Enhanced Furfural Tolerance in Saccharomyces cerevisiae by the Overexpression of GLN1 Gene

doi:10.13560/j.cnki.biotech.bull.1985.2020-0033

Abstract

Abstract: Furfural is the main inhibitor of straw hydrolysate,and it can inhibit the growth and fermentation performance of Saccharomyces cerevisiae. The glutamine synthetase gene GLN1 of S. cerevisiae was inserted into the vector pESC-URA,and then introduced into the original yeast BY4741 to construct the recombinant yeast YEA9,and its furfural tolerance and fermentation performance were measured.
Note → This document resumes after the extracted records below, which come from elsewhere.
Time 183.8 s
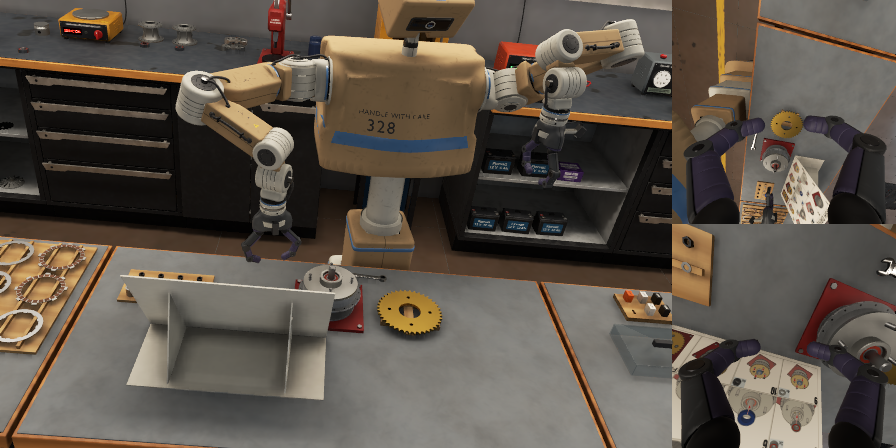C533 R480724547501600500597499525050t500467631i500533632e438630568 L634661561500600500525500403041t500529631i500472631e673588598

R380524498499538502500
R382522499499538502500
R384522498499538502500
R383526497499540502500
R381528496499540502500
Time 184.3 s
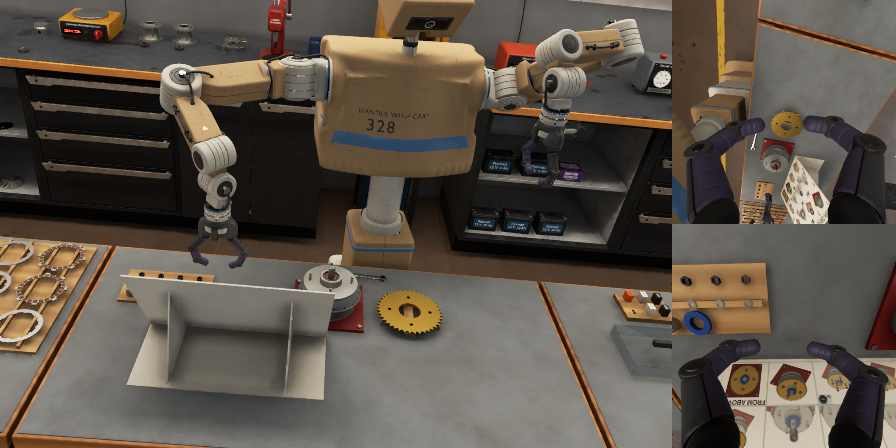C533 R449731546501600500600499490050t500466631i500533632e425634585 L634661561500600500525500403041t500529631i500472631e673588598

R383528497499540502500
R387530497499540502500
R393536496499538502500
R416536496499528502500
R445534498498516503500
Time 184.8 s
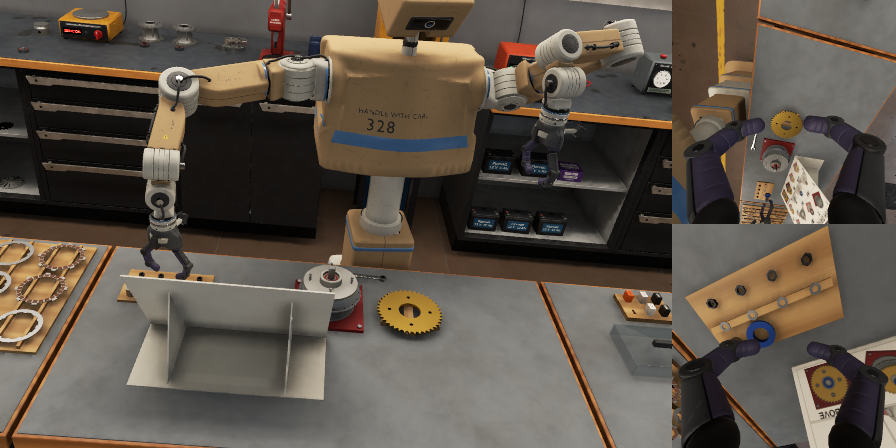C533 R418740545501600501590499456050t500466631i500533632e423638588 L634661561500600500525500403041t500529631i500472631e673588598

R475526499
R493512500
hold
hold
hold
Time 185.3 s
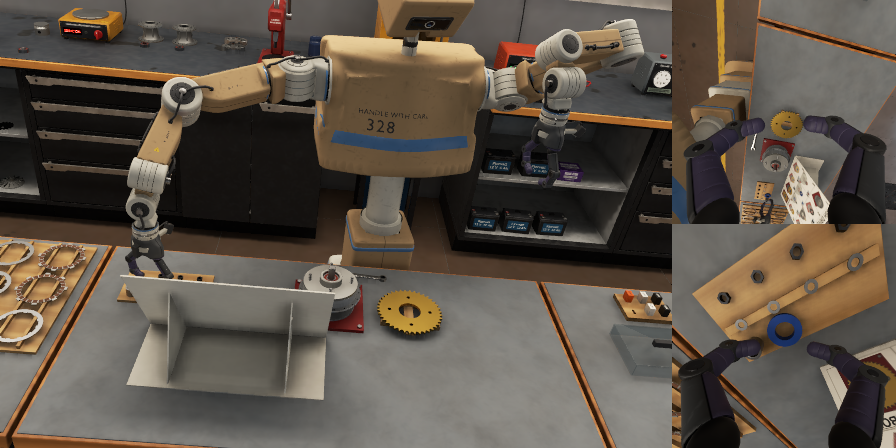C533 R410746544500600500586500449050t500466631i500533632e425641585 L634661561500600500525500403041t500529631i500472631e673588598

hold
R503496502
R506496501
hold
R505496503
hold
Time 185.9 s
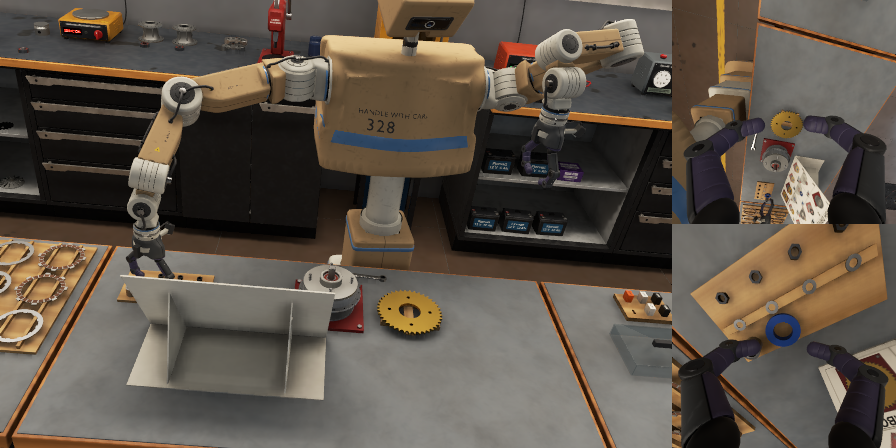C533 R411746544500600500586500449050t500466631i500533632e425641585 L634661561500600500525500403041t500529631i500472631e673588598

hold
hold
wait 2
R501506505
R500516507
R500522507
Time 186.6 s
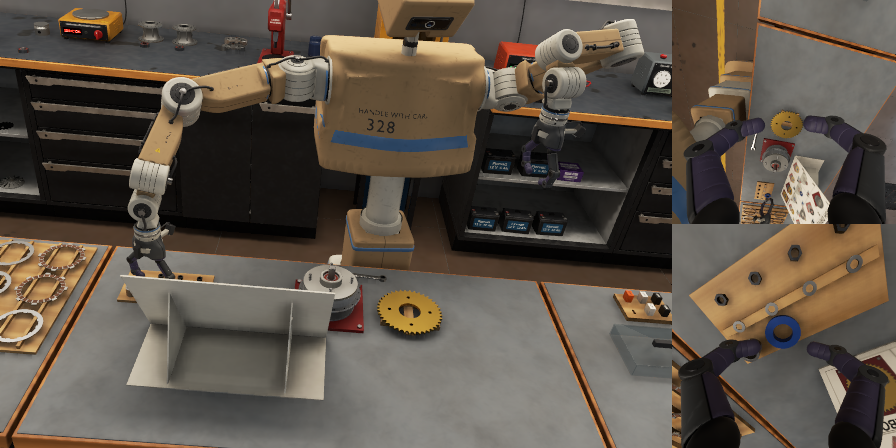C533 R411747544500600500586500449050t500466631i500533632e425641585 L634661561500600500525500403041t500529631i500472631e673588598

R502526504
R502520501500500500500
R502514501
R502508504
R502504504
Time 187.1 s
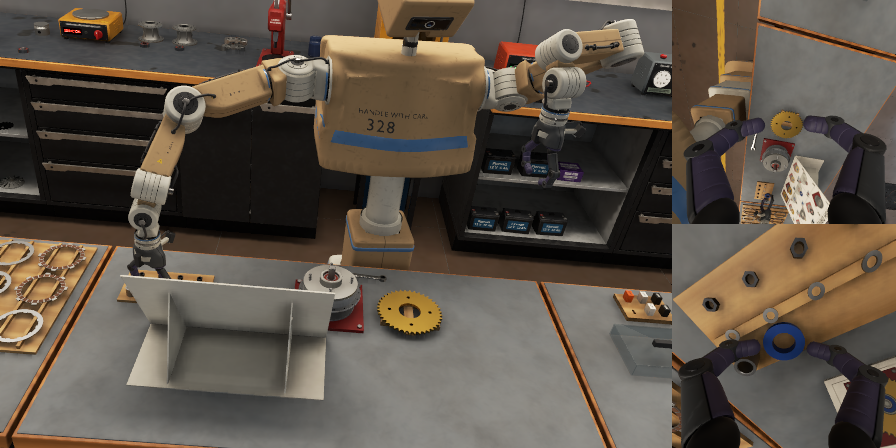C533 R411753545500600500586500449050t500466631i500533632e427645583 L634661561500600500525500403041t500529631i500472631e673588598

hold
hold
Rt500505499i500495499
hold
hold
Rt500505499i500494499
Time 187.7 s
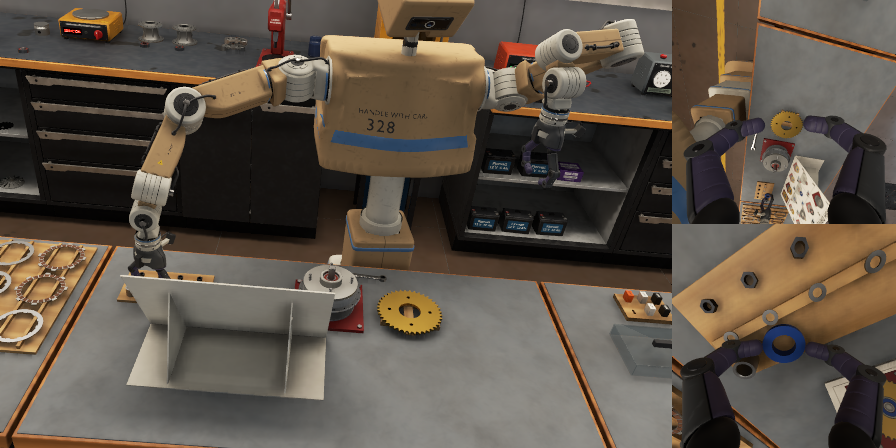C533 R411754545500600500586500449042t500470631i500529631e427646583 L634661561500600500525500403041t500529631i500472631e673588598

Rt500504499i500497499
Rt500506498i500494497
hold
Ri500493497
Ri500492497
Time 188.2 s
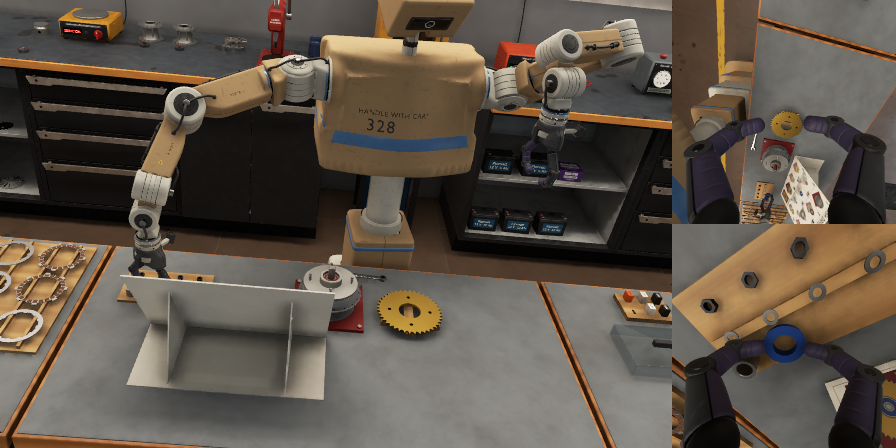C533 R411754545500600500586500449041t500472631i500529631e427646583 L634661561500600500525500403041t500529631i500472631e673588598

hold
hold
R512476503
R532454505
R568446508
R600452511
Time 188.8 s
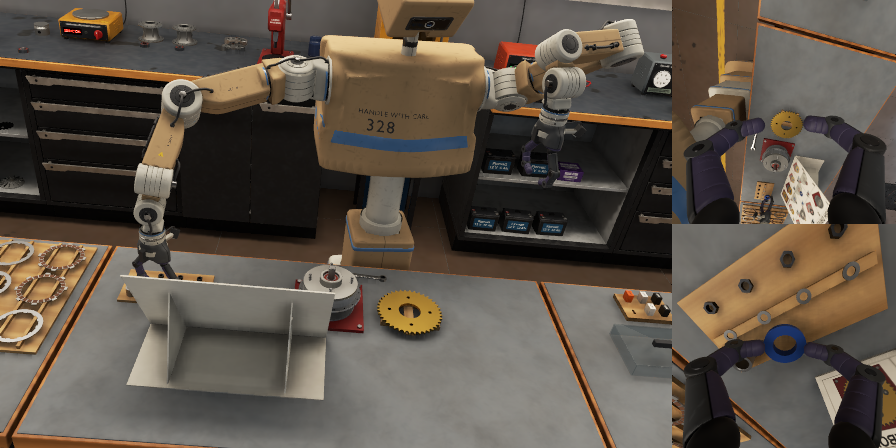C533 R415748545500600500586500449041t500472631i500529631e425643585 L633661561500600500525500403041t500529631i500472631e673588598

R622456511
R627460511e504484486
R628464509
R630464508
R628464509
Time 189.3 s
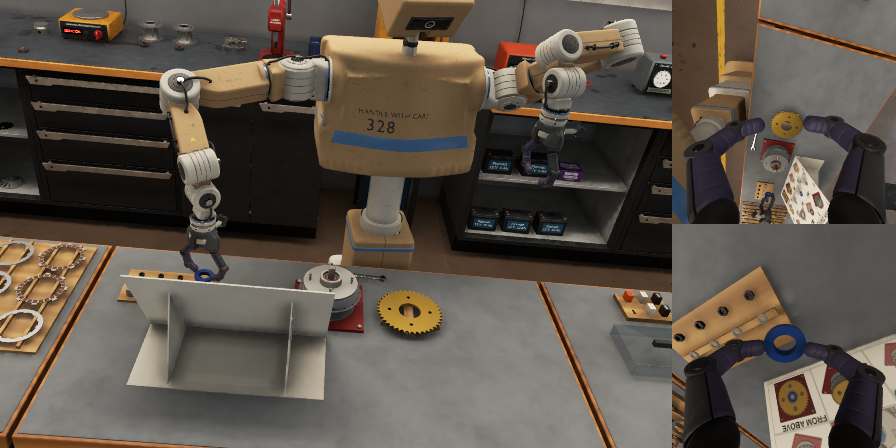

The results showed that at a concentration of 1.55 g / L furfural,the biomass of YEA9 increased by 3.7 times,the sugar consumption rate increased by 8.6 times,the final ethanol concentration increased by 9.2 times,and the sugar alcohol conversion rate increased by 10.6%. Glutathione content increased by 22.4%,NADH oxidase activity increased by 5.1%,NAD ⁺ / NADH values did not change significantly,and the level of reactive oxygen species was lower than that in BY4741. In the simulated hydrolysate,the biomass of YEA9 increased by 1.75 times,the sugar consumption rate increased by 6.1 times,the final ethanol content increased by 5.3 times,and the sugar alcohol conversion rate increased by 0.5%. In summary,overexpression of the GLN1 gene can increase the enzyme activity of glutamine synthetase in S. cerevisiae,the content of glutamine and glutathione,and the enzyme activity of NADH oxidase,while reduce the accumulation of ROS,and ultimately enhance the furfural stress tolerance and ethanol fermentation efficiency.

Key words: furfural, Saccharomyces cerevisiae, straw hydrolysate, fiber ethanol, fermentation

WU Yu, WANG Jin-hua, ZHAO Xiao. Enhanced Furfural Tolerance in Saccharomyces cerevisiae by the Overexpression of GLN1 Gene[J]. Biotechnology Bulletin, 2020, 36(8): 69-78.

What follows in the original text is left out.